Kat is in the middle of finals for her first trimester. After tomorrow, she will no longer be a Pocatello Indian. On Monday she will be a Century Diamondback. I really hope this change is good for her. She seems to be taking school more seriously nowadays. That's a good thing.

Sammee is sick. Her throat is closed up, and she has no voice at all. She went to the doctor today (surprise), and they don't know what is wrong, but it is not strep or mono. Mom took her a care grocery bag of pudding, Jell-O, mashed potatoes, soup, and a bunch of other stuff that just slides down the gullet. I sure hope she is better by Thursday.

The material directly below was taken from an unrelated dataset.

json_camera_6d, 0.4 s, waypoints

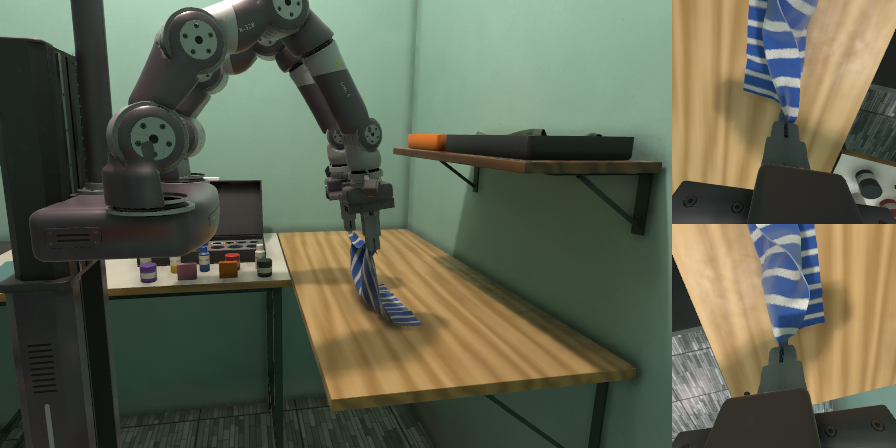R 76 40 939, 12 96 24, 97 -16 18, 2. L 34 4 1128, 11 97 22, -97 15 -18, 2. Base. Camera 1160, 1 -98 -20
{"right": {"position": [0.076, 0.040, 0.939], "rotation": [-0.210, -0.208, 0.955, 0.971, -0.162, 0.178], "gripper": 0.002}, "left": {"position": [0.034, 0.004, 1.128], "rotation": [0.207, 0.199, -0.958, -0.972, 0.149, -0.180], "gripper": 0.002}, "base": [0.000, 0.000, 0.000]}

So these are my emotions, and welcome to them. I will be okay, grateful, and humbled by the love around me. Always.

Friday, November 18, 2011

Oh, the Trials and Tribulations!

So here is my story from yesterday. I was taking Kat and her friend, Jasmine, to Jasmine's house. I had a staff appreciation dinner, and Jasmine's mom said Kat could spend the night so I could feel free to hang out with my friends from work. We stopped at a convenience store near the house to get the girls some sodas. I ran in, and when I came out, steam and antifreeze were spewing from the hood and grill of the Jeep. My radiator blew. Put enough water in to drive it home, then transferred to Tori's Tempo. Not really sure if I need a new radiator or not, but rolling with that scenario. So my poor Jeeper Creeper sits in the driveway, sad because he cannot drive around Poky. And Boyde, the Tempo, is happy because he is once again roaming Pocatello. Regardless of what the repairs will be, I have to save up before I can do anything. Oh, well, the life of a single mom.

In other news, my week on FaceBook has been unusual. At least for me. On Tuesday, posted a random status update. I received comments from a college friend and a high school friend. On and on it went, and suddenly the two of them are now FB friends. Last night posted about the Jeep. My best friend here in town and a friend from San Francisco (I have actually never met him. He is the partner of one of my best friends from college) started chatting while commenting on my post, and are now FB friends. And, the college friend (the one from Tuesday) joined in, and is now friends with both. So, if you are my FB friend, and want to find a new unknown friend, comment on one of my status updates. Chances are, you will befriend one of my other friends.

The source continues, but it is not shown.